Иван Грозный скончался 18 марта 1584 года. О его последних днях (точнее, даже о последнем дне) подробно рассказал английский дипломат и коммерсант Джером Горсей, проживший долгие годы в Москве и допущенный к царскому двору. Всё, что происходило там, он видел своими глазами. Незадолго до смерти царь повелел доставить в Москву с севера шестьдесят лучших кудесников и колдуний. Они должны были предсказать царю день его кончины. Изучив расположение звёзд и планет на небе, волхвы назвали этот день — увы, слишком близкий.
«Узнав об этом, царь впал в ярость и сказал, что очень похоже, что в этот день все они будут сожжены… В полдень он пересмотрел завещание, не думая, впрочем, о смерти. Он приказал приготовить всё необходимое для его развлечения и бани. Желая узнать о предзнаменовании созвездий, он вновь послал к колдуньям своего любимца (Богдан Бельский); тот пришёл к ним и сказал, что царь велит их зарыть или сжечь живьём за их ложные предсказания: день наступил, а он в полном здравии, как никогда.
— Господин, не гневайся. Ты знаешь, день окончится только когда сядет солнце.

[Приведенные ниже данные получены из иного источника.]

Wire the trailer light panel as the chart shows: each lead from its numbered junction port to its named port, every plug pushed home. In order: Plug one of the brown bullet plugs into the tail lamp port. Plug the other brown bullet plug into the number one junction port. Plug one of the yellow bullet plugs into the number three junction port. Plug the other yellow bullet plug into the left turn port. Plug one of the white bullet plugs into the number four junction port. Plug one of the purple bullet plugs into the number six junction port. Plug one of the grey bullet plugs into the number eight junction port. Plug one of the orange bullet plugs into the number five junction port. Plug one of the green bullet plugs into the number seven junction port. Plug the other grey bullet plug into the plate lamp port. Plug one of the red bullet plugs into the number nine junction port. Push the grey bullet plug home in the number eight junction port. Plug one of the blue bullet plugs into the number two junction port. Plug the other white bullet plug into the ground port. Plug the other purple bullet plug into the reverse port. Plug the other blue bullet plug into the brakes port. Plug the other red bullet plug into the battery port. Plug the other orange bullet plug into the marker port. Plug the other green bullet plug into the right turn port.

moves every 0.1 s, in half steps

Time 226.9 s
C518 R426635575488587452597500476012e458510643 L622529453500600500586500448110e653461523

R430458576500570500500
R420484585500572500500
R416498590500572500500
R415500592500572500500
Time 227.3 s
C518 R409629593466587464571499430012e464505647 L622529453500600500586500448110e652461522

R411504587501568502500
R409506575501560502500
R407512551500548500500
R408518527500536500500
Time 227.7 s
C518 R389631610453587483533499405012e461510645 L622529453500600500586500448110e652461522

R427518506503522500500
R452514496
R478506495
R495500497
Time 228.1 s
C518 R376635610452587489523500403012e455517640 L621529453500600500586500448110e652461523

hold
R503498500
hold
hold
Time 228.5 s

Около третьего часа дня царь пошёл в баню, развлекаясь любимыми песнями, как он привык это делать. Вышел около семи, хорошо освежённый. Его перенесли в другую комнату, посадили на постель; он позвал Родиона Биркина, дворянина, своего любимца, и приказал принести шахматы… Царь был одет в распахнутый халат, полотняную рубаху и чулки; он вдруг ослабел и повалился навзничь. Произошло большое замешательство и крик, одни посылали за водкой, другие — в аптеку за ноготковой и розовой водой, а также за его духовником и лекарями. Тем временем царя охватил приступ удушья, и он окоченел». Вскоре по Москве распространились слухи, что царя отравили. Думали также, будто царедворцы воспользовались предсказаниями волхвов и выбрали именно тот день, который был назван как день государевой смерти…
По материалам книги А. Карпов «Русь Московская», М., «Молодая гвардия», 1998, с. 208 – 214.